The Cougars have played 18 games in Tucson since the formation of the Pac-10 and have averaged 46,127 fans, or about 10,000 empty seats per game. Only once, in 1990, did the Cougars fill the old place – 55,520 – and in retrospect the positive variables were in place for that near-sellout.
Arizona (5-2) was coming off a rousing 35-26 victory at No. 15 USC, and the only live telecast was on Prime Ticket, a fringe cable outfit from Southern California. Tucson’s KMSB, Channel 11, announced it would televise the game live, piggy-backing Prime Ticket’s feed, but a Tucson judge banned Channel 11 from doing so.
Perhaps more important, Arizona had not played in Tucson for 28 days. Former UA athletic directors Cedric Dempsey and Jim Livengood frequently said the middle-class Tucson football fan could not afford week-after-week ticket purchases. When home games were spaced with two or three weeks in between, more tickets were sold.
The most compelling UA-WSU game ever played in Tucson was in 1993, yet it drew a mere 46,675 when Desert Swarm was 6-0 and ranked No.7 and Washington’s State’s “Palouse Noose†defense, No. 2 in NCAA total defense nationally, arrived ranked No. 25.

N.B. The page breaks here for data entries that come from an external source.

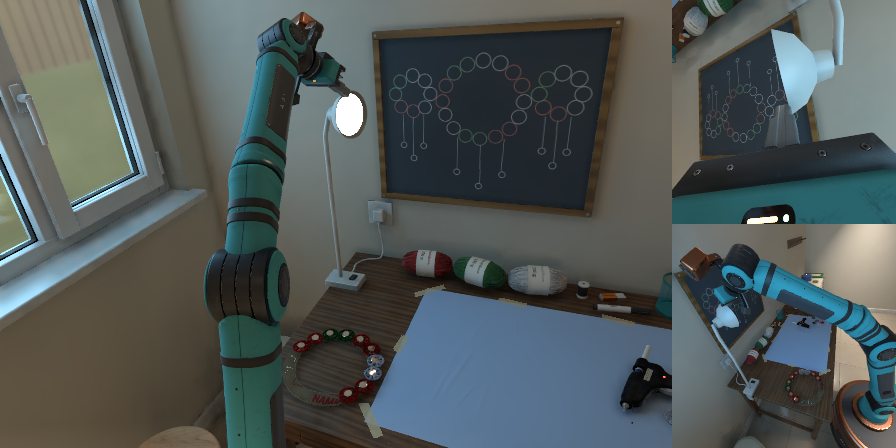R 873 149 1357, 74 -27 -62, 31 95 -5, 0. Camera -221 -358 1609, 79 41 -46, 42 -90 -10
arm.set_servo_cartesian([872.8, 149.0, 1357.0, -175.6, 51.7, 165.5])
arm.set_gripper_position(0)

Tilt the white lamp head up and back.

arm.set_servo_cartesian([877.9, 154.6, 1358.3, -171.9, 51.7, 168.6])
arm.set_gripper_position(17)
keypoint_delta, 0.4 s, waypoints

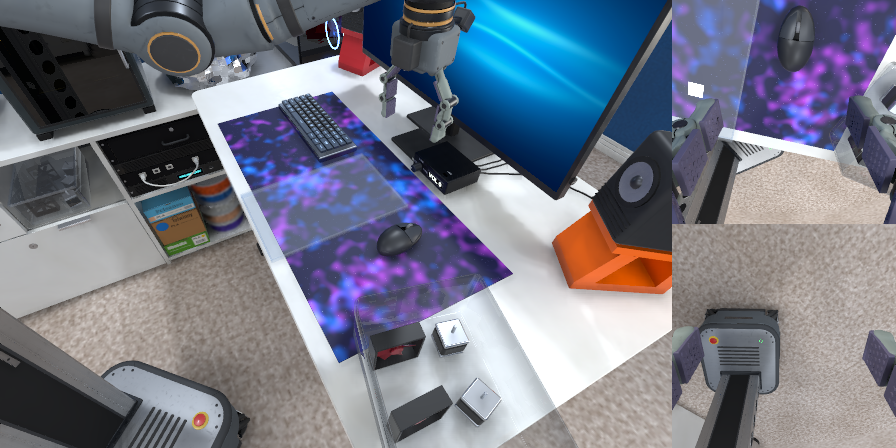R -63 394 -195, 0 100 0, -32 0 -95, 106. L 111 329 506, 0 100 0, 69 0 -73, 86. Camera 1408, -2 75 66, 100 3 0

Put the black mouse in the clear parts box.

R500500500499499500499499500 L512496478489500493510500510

The game kicked off at 12:30 p.m., televised on ABC, and it was 84 degrees at kickoff. Yet there were 10,000 empty seats. Few UA games in history were more attractive: the Wildcats were coming off back-to-back victories against USC and Stanford in front of sold-out crowds. Alas, all three were played in Tucson and the middle class fan couldn’t afford to attend all three.
So they chose glamour teams Stanford and USC and watched the WSU game on network TV. Arizona won 9-6.